Vanderbilt University announced 10 recipients of the Innovation Catalyst Fund awards for the February 2026 cycle, advancing faculty-led research projects with the potential to address critical societal and health care challenges through translational research.
The awards provide strategic funding to support faculty’s technologies from a broad range of disciplines as they move promising discoveries toward commercialization and real-world application.
This cycle’s funded projects span bioscience and health care, social science, engineering and physical sciences, with a strong emphasis on biomedical innovation, diagnostics, medical devices and digital health technologies.
This cycle’s recipients include:
- Panambur Bhandari, assistant professor of plastic surgery: Pilot Manufacturing and Structured Clinical Validation of the Intrinsic Glove
- Dylan T. Burnette, associate professor of cell and developmental biology and medicine: Programmable Blebbisomes as Translation-Competent Biologic Production and Immune-Stealth Delivery Platforms
- Rohan Chitale, associate professor of neurological surgery: Development of a Bent Stent for Treatment of Trigeminal Neuralgia
- Laurie Cutting, professor of special education: Advancing LANTERN: From Research Pipeline to Scalable Reading Analytics Platform
- Brian C. Drolet, professor of plastic surgery; vice chair for education: Endoscopic Retinaculatome (ERT): Integrated Tower-Independent Visualization Platform for Endoscopic Carpal Tunnel Release
- Kelsie M. Full, assistant professor of medicine: Bridging Faith and Memory Care: A Technology-Enabled Model to Reduce ADRD Disparities
- Bill Heerman, associate professor of pediatrics: Scaling up an Evidence-based Digital Intervention for Obesity Prevention: the Greenlight Plus program
- Dan Lin, professor of computer science in the College of Connected Computing: Cost-Efficient AI for Detecting Unseen Synthetic Media
- Xinqiang Yan, research associate professor of radiology and radiological sciences: Maximizing Diagnostic Fidelity in MRI: An Integrated Wearable Coil with Real-Time Motion Tracking
- Adam D. Yock, director of technology and innovation; associate professor of radiation oncology: An Online Adaptive Radiotherapy End-to-End Quality Assurance Phantom
"The Innovation Catalyst Fund program continues to demonstrate Vanderbilt’s strong commitment to supporting our innovative faculty and helping CTTC translate those innovations into the marketplace to have a positive impact on society,” said George Wilson, Interim Executive Director of New Venture Development. “The return on investment to date is particularly impressive, given that the ICF program has only been in operation for three years. This cycle's awardees represent yet another pool of high-caliber faculty whose ideas are shaping our present and our future."
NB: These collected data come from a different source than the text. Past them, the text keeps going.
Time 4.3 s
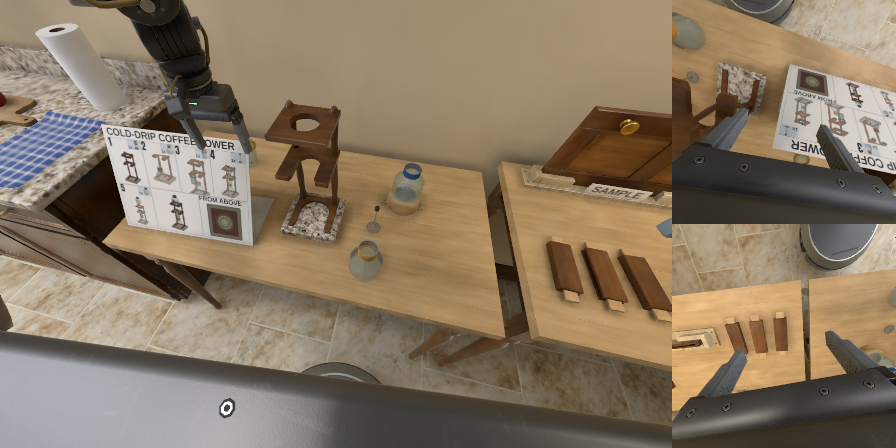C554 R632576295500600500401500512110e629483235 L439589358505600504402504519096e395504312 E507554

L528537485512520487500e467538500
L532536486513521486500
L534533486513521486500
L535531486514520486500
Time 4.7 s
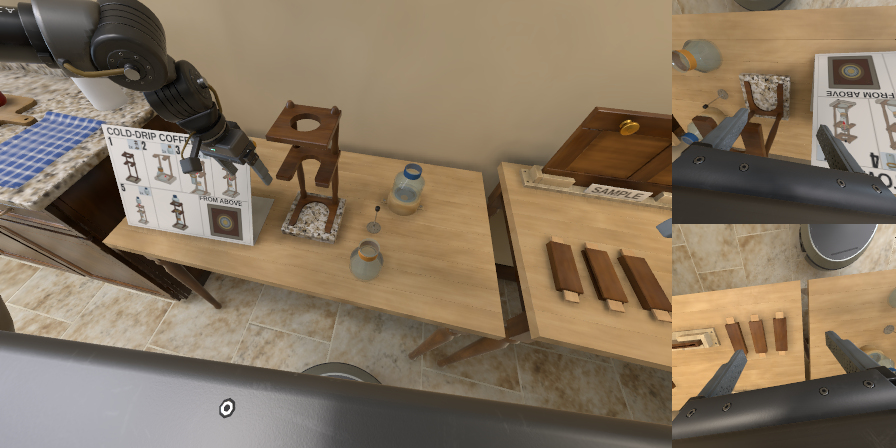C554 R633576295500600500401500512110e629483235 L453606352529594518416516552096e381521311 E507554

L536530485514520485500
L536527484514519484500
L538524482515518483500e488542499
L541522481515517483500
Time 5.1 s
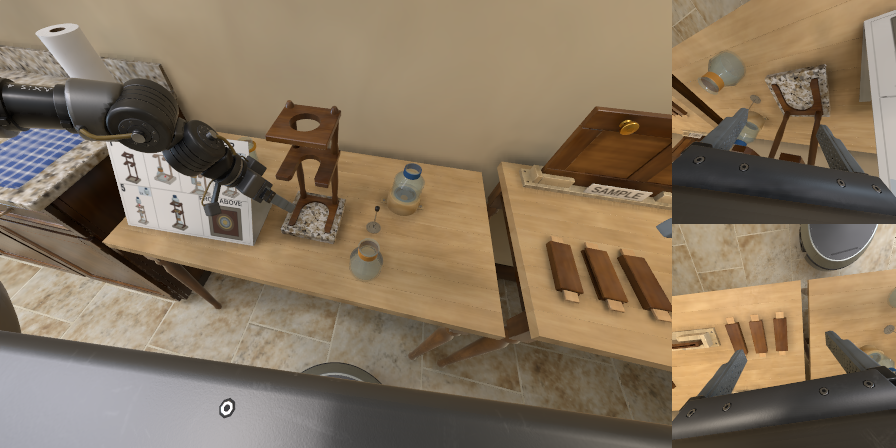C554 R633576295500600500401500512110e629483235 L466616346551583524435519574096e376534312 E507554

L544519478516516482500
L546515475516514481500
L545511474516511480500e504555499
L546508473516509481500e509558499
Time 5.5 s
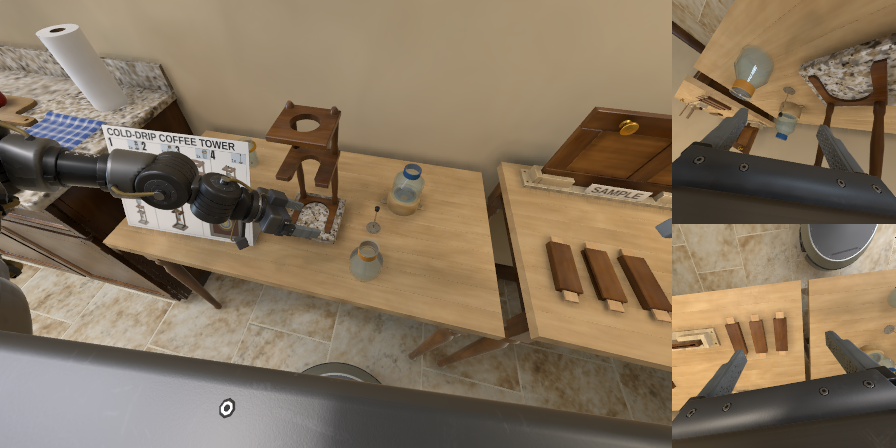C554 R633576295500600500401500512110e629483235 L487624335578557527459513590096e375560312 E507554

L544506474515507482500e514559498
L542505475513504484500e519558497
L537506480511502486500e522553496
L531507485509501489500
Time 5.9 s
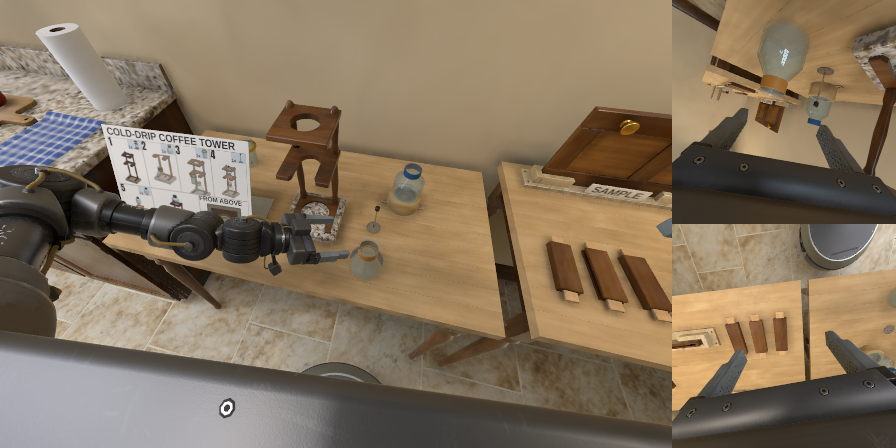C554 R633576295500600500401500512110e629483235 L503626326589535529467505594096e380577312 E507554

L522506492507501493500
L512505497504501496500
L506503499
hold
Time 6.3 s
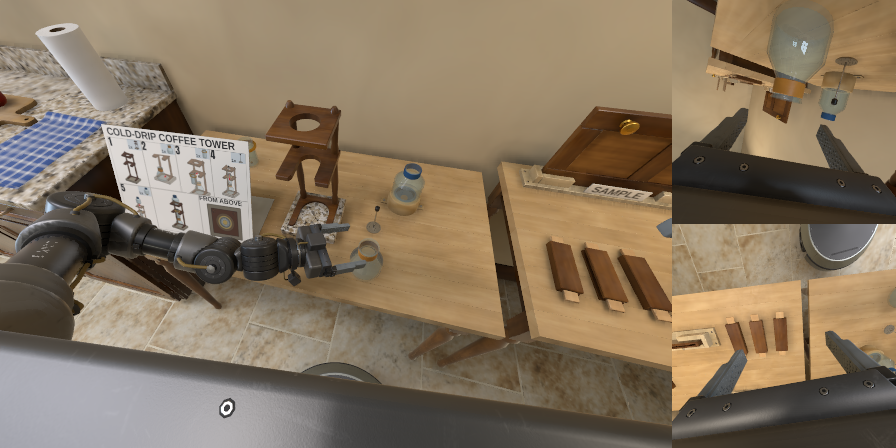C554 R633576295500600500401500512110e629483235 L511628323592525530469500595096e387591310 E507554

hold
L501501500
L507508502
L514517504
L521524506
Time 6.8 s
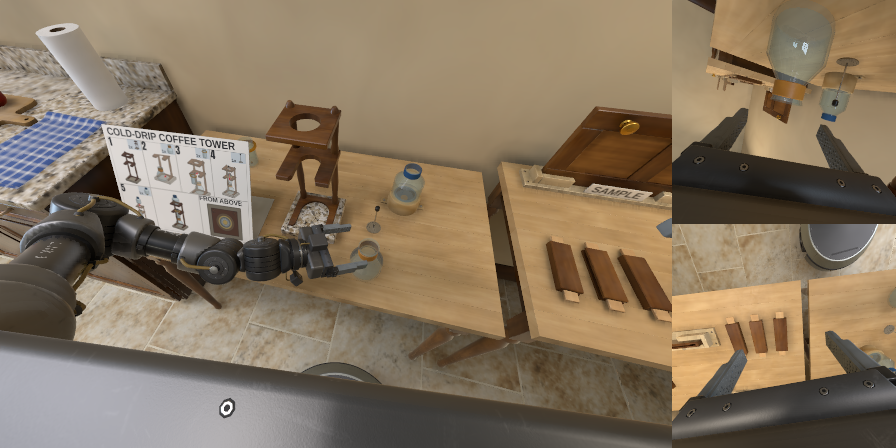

The Innovation Catalyst Fund will begin accepting applications for the next cycle on June 1. All full-time faculty at Vanderbilt University and Vanderbilt University Medical Center are eligible to apply here.
About the Innovation Catalyst Fund
The Innovation Catalyst Fund’s goal is to propel faculty research ideas toward market and real-world impact. The program provides support for proof-of-concept commercialization, advancing early-stage projects with high innovation potential and developing research projects with societal relevance.
The Office of the Vice Provost for Research and Innovation manages the fund in consultation with university academic leadership and Vanderbilt University Medical Center’s Office of Research. The Center for Technology Transfer and Commercialization coordinates the submission and review process in collaboration with deans across Vanderbilt’s schools and colleges.